Crossref is all about links, so Event Data, being as it is a stream of links, is squarely in our focus and remit. Not only would producing a metric be counter to our mission, it would also be producing data of fundamentally the wrong level of detail.

It was in this state of mind that I presented at the Workshop. I identified a few different kinds of ‘context’ including:

  • There’s the social context: a subtly different one of each surrounds each platform. The denizens of Reddit, for example, move in different ways to those on Twitter. Blog authors probably take more time and care over each blog post, and write a different kind of literature to the authors of Tweets.
  • Then there’s the technical context of the platform. There’s no such thing as a retweet on Reddit (although there are re-posts which are similar). Tweets can’t be edited (but can be deleted), but Wikipedia articles can be edited and frequently are. Knowing that could be important when interpreting any data.
  • Then there’s the temporal context under which the data is retrieved. Perhaps Reddit was offline for a few hours, or the Twitter API was imposing rate limits, which might explain a gap or slow down in the data.

My proposition was that any altmetrics-style measurement isn’t much use unless these kinds of contexts are entailed. The service we’re building at Crossref isn’t the end-product, but it is a number of steps along the way, and it’s important that all that contextual baggage makes the journey along with the data. Here’s the proposal and horribly nervous video.

I was due to talk in the first session, but someone was late and the schedule was reshuffled. Instead of going out on a limb with a potentially controversial suggestion, I was gratified to find that I wasn’t the only person in the altmetrics research community with these ideas, and it seemed that the Event Data model was on a firm footing.

The following two days of Altmetrics Conference were a great chance to hear about what’s going on in the field and to chat to people doing it. In the last session my colleague Jennifer Kemp and I presented. In a departure from the typical powerpoint, we presented a light-hearted two-hander. Jennifer played an end-consumer of altmetrics (head of faculty) and I played a know-it all techie. The message was that you should be careful about how and when you use metrics. The session was written up in a blog post.

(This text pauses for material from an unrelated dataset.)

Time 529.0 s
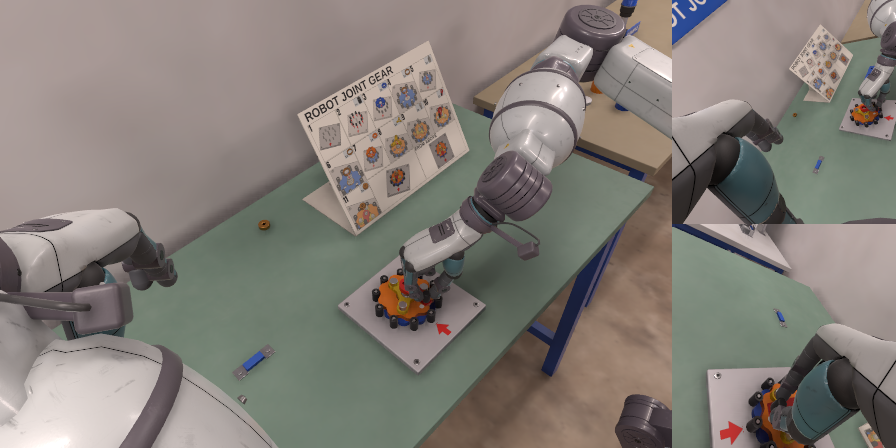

Our skit (and I must take responsibility for the script) was intended to be light-hearted and humourous. Maybe because the message, genre and delivery style were far from traditional. Maybe because it was the last session of an intense few days. Maybe our message, that you should be responsible about the provenance chain of metrics, was laid on a bit thick. But it didn’t set the room on fire.

Although someone (I forget who) had suggested earlier in the conference that a neutral non-profit agency should collect the underlying data, and the idea seemed to have a bit of traction, Crossref Event Data is such a unique new thing that I think people may have been cautious of the idea.

That was a year ago, and in a few short weeks is 4:AM in Toronto. I’m presenting at the conference again, this time on more infrastructural themes. Stacy Konkiel and I are organising and hosting the hack-a-thon, which we’ve re-cast as a do-a-thon. I am also presenting at the Workshop. I am looking forward to a very busy few days!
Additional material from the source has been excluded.